Subthalamic nucleus stimulation, dopaminergic treatment and impulsivity in Parkinson's disease

authors

  • Fluchère Frédérique
  • Burle Boris
  • Vidal Franck
  • van den Wildenberg Wery
  • Witjas Tatiana
  • Eusebio Alexandre
  • Azulay Jean-Philippe
  • Hasbroucq Thierry

keywords

  • Parkinson
  • STN stimulation
  • Dopamine
  • Impulsivity
  • Motor control
  • Decision's threshold

document type

ART

abstract

Background: Deep brain stimulation of the subthalamic nucleus (STN DBS) is known to increase response speed and lower response accuracy in Parkinson's disease (PD) patients. It has been proposed that this speed-accuracy tradeoff is due to enhanced sensitivity of the motor system to sensory information. An alternative possibility is that this effect is due to weakened suppressive processes. The two alternative interpretations can be tested by analyzing the electromyographic activity (EMG) of the response agonists when the patients perform conflict reaction time tasks. In those tasks, fast subthreshold muscle impulses often occur in the agonist of the incorrect response. These impulses are partial errors that are suppressed before being behaviourally committed. Material and Methods: Here we analyzed the EMG of the response agonists recorded while sixteen PD patients performed a Simon task that elicits prepotent response tendencies so as to decipher (i) whether STN DBS affects the expression and/or suppression of subthreshold muscle impulses that are critical for action control and (ii) the interaction between dopaminergic treatment and STN DBS. The patients were tested On and Off STN DBS and On and Off dopaminergic medication in a full factorial design. Results: STN DBS not only impaired the proficiency to suppress subliminal action impulses (p = 0.01) but also favoured the muscular expression of fast incorrect impulses (p<0.001). Dopaminergic treatment only affected the action impulses suppression (p = 0.02) and did not change the effect of STN DBS on impulsive action control.
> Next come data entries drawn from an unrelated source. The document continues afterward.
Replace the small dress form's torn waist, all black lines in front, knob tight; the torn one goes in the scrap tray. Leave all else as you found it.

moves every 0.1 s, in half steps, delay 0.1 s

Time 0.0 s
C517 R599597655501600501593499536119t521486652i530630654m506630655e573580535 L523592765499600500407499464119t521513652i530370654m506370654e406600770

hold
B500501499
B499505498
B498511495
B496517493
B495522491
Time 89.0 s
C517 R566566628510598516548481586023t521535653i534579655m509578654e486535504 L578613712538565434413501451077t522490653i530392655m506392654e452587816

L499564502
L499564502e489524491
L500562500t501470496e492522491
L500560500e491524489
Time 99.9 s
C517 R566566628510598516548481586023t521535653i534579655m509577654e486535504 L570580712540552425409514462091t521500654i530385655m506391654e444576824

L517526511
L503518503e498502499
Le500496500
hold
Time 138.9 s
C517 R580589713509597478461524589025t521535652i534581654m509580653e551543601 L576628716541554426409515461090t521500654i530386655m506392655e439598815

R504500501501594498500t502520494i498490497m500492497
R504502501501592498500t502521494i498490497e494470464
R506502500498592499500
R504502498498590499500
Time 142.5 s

Conclusion: Contrary to a recent proposal, STN DBS impaired rather than improved action control by weakening erroneous impulse suppression, whether the patients were On or Off their usual medication. These findings are discussed in light of a recent proposal (Servant M, White C, Montagnini A, Burle B, 2015) that reconciles partial errors with accumulation-to-bound models of decision making. Our results suggest that medication specifically lowers the mechanical threshold while STN DBS lowers the mechanical threshold and to a lesser extent the EMG-threshold.